Several limitations of this study should be acknowledged. First, its retrospective design precludes the establishment of causality. Second, and most importantly, our study is constrained by the nature of the NHIRD, which lacks the gold-standard prognostic markers for ADPKD including genetic data (PKD1/PKD2 status) and imaging biomarkers like TKV, and key laboratory values such as eGFR or proteinuria.

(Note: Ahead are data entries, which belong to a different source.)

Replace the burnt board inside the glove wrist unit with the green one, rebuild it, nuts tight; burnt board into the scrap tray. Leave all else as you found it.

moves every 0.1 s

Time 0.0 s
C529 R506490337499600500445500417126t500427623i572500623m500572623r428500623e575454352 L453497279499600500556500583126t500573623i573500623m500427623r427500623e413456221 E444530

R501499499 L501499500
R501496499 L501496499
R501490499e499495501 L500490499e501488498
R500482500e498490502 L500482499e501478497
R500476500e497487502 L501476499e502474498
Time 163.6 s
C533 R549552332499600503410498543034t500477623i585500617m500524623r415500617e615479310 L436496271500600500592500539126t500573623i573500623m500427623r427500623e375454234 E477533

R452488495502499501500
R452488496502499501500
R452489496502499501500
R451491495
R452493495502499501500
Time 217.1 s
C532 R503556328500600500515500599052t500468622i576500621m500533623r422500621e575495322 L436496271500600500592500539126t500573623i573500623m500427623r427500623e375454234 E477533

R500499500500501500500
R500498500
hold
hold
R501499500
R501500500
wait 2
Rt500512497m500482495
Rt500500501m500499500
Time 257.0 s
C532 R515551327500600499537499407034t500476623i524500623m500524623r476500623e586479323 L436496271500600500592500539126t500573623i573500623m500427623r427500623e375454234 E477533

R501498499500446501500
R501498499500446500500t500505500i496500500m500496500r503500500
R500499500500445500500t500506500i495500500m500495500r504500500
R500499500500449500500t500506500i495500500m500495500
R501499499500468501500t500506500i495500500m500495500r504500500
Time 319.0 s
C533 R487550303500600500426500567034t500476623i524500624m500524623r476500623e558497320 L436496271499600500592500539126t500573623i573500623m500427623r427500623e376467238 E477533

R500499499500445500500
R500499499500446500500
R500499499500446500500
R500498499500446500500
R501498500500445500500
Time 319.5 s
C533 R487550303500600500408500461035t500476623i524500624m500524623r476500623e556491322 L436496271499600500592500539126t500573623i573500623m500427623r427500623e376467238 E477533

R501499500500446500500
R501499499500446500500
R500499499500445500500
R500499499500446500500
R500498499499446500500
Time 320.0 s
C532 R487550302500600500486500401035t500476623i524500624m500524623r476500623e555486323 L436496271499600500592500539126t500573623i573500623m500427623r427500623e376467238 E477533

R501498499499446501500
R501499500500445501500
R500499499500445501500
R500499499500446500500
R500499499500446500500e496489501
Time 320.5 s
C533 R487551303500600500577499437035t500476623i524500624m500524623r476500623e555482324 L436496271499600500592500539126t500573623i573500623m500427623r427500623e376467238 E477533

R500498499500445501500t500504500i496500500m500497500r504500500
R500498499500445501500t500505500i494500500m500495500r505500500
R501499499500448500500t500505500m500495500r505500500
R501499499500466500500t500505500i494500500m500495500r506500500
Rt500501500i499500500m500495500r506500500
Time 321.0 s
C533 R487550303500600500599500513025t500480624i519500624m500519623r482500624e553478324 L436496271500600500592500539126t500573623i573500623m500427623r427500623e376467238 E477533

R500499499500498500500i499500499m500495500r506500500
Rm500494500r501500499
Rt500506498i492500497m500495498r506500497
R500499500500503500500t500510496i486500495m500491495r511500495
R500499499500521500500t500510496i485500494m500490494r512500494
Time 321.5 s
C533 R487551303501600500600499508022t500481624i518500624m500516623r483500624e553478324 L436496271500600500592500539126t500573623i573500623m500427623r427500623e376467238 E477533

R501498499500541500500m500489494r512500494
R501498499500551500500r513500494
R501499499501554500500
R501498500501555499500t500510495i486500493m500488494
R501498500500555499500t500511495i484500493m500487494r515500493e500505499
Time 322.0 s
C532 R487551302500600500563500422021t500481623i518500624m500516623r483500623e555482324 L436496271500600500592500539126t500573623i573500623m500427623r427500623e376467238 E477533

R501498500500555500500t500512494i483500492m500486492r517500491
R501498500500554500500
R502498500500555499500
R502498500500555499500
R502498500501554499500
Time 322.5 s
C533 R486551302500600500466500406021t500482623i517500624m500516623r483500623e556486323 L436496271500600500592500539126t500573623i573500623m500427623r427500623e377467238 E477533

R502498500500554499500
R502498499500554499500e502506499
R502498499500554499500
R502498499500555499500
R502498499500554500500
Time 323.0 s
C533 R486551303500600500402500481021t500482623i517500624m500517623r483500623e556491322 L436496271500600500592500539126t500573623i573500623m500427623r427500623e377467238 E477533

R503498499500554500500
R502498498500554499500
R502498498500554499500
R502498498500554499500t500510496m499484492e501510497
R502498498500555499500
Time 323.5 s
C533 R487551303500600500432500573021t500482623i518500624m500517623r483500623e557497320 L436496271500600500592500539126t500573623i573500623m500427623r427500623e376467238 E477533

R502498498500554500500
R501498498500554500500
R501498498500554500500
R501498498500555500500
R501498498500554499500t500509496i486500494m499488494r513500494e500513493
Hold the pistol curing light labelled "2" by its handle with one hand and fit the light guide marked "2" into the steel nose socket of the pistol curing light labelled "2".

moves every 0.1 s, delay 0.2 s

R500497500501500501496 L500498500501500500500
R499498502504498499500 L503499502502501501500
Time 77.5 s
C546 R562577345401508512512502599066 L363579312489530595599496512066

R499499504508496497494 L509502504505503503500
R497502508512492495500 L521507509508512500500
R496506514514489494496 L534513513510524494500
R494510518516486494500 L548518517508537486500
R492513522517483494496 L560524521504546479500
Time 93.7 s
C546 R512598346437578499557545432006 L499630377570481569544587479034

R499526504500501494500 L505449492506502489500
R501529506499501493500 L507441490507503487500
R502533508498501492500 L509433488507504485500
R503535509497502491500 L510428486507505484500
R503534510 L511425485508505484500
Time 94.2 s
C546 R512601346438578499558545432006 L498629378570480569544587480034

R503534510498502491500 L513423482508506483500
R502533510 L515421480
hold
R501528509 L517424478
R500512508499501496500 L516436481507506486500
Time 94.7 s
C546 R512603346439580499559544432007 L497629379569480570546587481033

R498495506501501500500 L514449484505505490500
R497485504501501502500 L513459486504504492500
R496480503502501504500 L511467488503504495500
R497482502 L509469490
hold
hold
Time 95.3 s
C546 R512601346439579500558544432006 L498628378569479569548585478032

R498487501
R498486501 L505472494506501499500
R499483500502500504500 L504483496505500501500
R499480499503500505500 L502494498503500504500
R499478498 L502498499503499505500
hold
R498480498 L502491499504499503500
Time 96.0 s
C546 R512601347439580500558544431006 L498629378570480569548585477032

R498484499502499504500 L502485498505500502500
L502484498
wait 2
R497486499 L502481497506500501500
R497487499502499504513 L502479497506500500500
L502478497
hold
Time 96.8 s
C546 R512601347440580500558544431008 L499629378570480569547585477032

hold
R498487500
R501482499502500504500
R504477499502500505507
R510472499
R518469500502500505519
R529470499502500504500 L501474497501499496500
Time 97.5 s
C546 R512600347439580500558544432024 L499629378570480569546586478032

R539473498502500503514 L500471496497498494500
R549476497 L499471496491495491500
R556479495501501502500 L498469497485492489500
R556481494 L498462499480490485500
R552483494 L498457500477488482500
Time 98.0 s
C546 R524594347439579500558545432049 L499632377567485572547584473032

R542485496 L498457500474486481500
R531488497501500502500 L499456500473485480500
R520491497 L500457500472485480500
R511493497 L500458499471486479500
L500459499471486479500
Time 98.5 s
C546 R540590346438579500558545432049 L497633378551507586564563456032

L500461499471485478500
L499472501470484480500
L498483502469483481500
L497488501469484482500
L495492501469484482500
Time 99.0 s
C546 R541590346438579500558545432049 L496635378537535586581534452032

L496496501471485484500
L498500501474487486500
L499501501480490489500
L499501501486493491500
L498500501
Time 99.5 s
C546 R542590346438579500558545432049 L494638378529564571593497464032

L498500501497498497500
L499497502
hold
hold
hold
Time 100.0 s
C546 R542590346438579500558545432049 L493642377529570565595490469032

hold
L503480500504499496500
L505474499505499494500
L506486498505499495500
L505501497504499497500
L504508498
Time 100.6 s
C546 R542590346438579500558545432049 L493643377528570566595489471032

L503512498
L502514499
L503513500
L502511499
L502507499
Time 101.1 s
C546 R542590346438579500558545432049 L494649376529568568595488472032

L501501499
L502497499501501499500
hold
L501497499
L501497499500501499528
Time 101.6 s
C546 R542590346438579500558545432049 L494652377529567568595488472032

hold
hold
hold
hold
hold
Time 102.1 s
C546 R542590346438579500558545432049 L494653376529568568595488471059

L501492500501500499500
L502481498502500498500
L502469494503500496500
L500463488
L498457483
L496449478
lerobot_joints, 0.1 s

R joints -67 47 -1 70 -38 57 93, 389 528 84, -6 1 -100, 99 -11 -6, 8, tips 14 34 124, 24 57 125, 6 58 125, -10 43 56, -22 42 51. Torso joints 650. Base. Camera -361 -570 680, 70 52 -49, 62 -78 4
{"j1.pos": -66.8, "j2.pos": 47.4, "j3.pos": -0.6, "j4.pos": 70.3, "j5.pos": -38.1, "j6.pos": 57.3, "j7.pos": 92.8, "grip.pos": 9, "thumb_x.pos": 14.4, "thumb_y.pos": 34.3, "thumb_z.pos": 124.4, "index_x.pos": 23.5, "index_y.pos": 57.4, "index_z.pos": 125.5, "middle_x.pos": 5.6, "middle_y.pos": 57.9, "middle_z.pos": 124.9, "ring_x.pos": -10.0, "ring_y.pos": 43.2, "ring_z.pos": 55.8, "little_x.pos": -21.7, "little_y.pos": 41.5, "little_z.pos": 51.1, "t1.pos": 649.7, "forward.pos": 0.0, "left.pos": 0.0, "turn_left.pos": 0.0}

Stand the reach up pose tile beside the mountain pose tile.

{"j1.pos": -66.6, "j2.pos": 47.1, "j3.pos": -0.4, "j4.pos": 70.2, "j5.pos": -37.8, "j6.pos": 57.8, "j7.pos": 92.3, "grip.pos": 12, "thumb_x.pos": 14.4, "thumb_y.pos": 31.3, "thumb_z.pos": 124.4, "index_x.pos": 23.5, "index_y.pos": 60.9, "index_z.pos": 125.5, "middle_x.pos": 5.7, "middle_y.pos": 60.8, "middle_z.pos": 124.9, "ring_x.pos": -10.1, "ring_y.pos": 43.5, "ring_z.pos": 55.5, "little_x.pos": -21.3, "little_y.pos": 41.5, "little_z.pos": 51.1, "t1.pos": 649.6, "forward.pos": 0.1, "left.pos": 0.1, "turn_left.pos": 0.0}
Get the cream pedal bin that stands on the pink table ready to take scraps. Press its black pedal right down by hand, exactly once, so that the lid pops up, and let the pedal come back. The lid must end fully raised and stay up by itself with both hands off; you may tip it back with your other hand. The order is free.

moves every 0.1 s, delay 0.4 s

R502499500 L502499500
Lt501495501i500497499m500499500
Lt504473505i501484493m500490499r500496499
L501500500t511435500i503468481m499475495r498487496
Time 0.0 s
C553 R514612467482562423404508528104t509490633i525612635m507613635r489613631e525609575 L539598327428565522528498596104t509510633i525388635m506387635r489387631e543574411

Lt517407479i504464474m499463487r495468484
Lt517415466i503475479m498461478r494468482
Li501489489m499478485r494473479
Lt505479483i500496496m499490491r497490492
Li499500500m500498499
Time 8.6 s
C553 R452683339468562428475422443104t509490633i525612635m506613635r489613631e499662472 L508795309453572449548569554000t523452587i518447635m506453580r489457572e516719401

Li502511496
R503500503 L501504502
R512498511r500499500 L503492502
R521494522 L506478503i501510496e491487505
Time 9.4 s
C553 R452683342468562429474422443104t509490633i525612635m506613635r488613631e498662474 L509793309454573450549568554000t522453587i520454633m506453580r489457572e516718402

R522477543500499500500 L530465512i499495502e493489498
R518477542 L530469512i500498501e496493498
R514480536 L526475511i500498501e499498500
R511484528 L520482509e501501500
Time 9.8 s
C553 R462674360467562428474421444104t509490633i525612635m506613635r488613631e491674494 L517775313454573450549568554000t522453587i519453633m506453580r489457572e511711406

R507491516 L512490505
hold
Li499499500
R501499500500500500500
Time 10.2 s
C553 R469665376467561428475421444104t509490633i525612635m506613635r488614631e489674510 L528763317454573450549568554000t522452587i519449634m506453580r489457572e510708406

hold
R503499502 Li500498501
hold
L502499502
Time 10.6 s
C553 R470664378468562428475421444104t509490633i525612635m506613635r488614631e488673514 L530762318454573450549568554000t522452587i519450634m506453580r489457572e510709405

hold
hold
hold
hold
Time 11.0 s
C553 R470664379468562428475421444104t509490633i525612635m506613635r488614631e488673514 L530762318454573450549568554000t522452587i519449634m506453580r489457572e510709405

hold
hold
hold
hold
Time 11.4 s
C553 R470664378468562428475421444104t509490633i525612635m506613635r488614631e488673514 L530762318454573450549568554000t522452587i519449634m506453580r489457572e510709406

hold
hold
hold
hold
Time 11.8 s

Without direct access to TKV or genetic data, our model inherently relies on surrogate markers such as comorbidity burden and medication patterns to infer underlying risk. Despite the use of a washout period and validation via the Catastrophic Illness Patient Registry, truly incident ADPKD cases cannot be fully guaranteed in claims-based data. We therefore wish to emphasize that our model is proposed as a complementary tool for broad-based risk stratification, not as a replacement for comprehensive clinical evaluation. Third, because observation windows vary by index year, the binary labeling framework may under-ascertain events among patients with shorter follow-up and can bias absolute risk interpretation. In addition, calibration curves were not presented, limiting assessment of absolute risk calibration. Fourth, because deaths occurring before ESRD were labeled as nonevents in the binary ML framework, patients with high competing mortality may be misclassified as having low renal risk. Fifth, the measurement of medication exposure, quantified by prescription days, is a proxy that does not capture actual patient adherence, dosage, or treatment adjustments. This limits our ability to make definitive conclusions about the role of specific pharmacological agents. Finally, our model was developed using a Taiwanese population, and its performance and the relative importance of predictors may vary across different ethnic and geographic groups, which may limit generalizability.
Future Work
Future studies should prioritize prospective validation in diverse external cohorts. Methodologically, fixed-horizon prediction and time-to-event approaches, including survival ML and competing-risk or multistate frameworks, should be evaluated to better align modeling with clinical trajectories. External validation datasets that include laboratory, genetic, and imaging biomarkers (eg, eGFR, proteinuria, PKD1/PKD2 status, and TKV) will enable integrated, multitiered risk stratification and more complete assessment of calibration and clinical utility. Moreover, instance-level explainability methods (eg, SHAP) can be explored to support clinical interpretability.
Conclusions
This study developed and evaluated 6 ML models to classify dialysis initiation risk in a nationwide ADPKD cohort using administrative claims data and a prespecified temporal validation design. On the held-out temporal test set, XGBoost showed the best overall performance. The most informative predictors primarily reflected disease severity and care intensity captured in claims data, including age, comorbidity burden, anemia, and hypertension, whereas medication variables should be interpreted as noncausal proxies of clinical complexity.
Supplementary material
10.2196/80343Multimedia Appendix 1Supplementary methods and tables, including model implementation details for the six machine learning algorithms, ICD-9-CM/ICD-10-CM codes for comorbidities (Table S1), ATC codes and drug lists (Table S2), and tuned hyperparameters with software packages and versions (Table S3).